Страха перед морем, вероятно, приходится ожидать от сухопутного народа, чье открытие моря совпало с болезненным обнаружением внешнего мира. Обращенная к Западу столица Санкт-Петербург была построена на земле, отвоеванной у моря, которое то и дело угрожало нахлынуть вновь, и это придавало особую жизненность библейским образам потопа. Впервые город подвергся серьезному наводнению в 1725-м, в самый год смерти Петра, и противники его новшеств заговорили о грядущем «втором потопе» и конце света. Уверенность в том, что эти бедствия знаменуют карающий гнев Господень, подкреплялась любопытным совпадением: два самых больших последующих наводнения случились почти в точности через сто и двести лет и были словно бы приурочены к смерти двух других властителей-реформаторов — Александра I и Ленина. В обоих случаях гибельный потоп завершал период надежд и ожиданий и предшествовал установлению более жесткой и суровой власти — Николая I и Сталина. Неудивительно, что наделенные богатым историческим воображением россияне усматривали в этих странных совпадениях зловещие знамения.

После пушкинского «Медного всадника» образ наводнения, смывающего Санкт-Петербург, особенно часто появляется в литературе позднеимперского периода. Для деревянного Московского царства неизбывным ужасом и символом возмездия был пожар; для столицы на Неве таким символом стало море.
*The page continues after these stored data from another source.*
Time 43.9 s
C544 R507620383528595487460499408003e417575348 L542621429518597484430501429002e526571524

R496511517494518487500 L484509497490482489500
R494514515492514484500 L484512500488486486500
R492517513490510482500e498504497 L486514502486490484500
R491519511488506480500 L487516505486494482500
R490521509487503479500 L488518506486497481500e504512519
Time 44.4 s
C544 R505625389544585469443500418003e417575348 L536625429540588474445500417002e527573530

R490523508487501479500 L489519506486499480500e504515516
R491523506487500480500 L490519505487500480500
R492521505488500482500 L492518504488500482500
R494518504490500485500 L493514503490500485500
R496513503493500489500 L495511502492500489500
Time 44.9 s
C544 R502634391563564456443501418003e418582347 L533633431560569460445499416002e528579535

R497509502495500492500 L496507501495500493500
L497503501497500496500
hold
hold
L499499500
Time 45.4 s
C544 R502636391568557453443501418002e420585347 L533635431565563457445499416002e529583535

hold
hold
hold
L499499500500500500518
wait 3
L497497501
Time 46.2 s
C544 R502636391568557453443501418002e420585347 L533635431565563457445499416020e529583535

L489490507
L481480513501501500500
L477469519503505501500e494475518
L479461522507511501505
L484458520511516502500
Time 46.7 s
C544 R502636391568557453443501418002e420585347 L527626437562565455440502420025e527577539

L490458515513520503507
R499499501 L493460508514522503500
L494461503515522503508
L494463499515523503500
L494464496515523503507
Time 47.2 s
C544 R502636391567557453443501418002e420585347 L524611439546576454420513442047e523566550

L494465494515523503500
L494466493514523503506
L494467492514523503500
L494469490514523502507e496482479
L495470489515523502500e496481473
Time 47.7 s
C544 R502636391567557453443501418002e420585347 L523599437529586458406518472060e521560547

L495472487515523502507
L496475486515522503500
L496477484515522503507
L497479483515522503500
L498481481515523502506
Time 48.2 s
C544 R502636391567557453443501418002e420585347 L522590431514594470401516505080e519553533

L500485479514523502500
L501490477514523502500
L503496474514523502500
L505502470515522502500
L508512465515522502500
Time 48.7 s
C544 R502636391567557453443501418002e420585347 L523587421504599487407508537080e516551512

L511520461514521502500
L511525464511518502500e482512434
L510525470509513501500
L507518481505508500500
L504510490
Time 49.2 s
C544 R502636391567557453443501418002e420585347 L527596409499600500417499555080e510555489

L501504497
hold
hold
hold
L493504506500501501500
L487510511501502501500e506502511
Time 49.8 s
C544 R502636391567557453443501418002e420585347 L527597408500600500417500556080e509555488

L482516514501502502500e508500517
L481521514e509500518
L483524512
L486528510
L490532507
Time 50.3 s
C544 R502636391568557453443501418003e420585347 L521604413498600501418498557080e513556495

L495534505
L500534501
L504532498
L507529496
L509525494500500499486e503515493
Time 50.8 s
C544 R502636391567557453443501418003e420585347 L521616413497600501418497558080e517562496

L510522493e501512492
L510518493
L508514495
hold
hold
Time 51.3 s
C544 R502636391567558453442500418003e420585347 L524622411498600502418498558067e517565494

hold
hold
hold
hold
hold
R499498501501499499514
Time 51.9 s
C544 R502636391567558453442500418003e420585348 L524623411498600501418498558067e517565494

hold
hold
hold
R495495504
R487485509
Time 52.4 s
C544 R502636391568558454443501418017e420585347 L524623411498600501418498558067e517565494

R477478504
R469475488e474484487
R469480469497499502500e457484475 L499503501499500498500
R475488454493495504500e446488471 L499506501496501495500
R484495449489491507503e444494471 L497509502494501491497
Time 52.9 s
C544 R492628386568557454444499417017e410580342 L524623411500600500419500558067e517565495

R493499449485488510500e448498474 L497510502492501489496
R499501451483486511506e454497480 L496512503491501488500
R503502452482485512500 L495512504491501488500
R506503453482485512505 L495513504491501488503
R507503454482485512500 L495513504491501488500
Человеком, который, быть может, наиболее способствовал визуальному и эмоциональному приобщению России к морю во второй половине XIX столетия, был талантливый и плодовитый художник Иван Айвазовский. Родившийся на побережье Крыма в 1817 г., Айвазовский все восемьдесят три года своей жизни обожал море и корабли. Он был любимцем руководства Санкт-Петербургской художественной академии, много путешествовал в николаевскую эпоху и сдружился со многими даровитыми творческими личностями того времени: с Глинкой и Брюлловым, Ивановым и Гоголем. Последних двух он навестил в Риме в начале 1840-х гг. и продал Ватикану одно из своих ранних полотен, трактовавшее сугубо романтическую тему и называвшееся «Хаос». Он живо воспринял первоначальные творческие установки Иванова и создал множество идеализированных изображений итальянского побережья; он считается вдохновителем итальянских маринистов, а впоследствии и Джозефа Тернера.

Почти все его пять с лишним тысяч полотен изображают море, и в большинстве своем, особенно после возвращения в Россию, яростные штормы или битвы. В традиции Брюллова и Иванова, главные картины Айвазовского имели гигантские размеры: многие из них были шириною значительно более пятидесяти футов. Масштаб изображения моря на его полотнах донельзя умалял человеческую значительность как попавших во власть волн персонажей картин, так и зрителей в картинных галереях. Больше всего прославились его самые огромные и самые драматичные картины: «Буря», где изображен тонущий корабль и взнесенная на гребень волны спасательная шлюпка посреди необъятного морского простора в контрастном борении света и тьмы; и «Девятый вал», где в некоем зловещем озарении явлен последний напор завершающего потопа, предсказанного в Книге Откровения.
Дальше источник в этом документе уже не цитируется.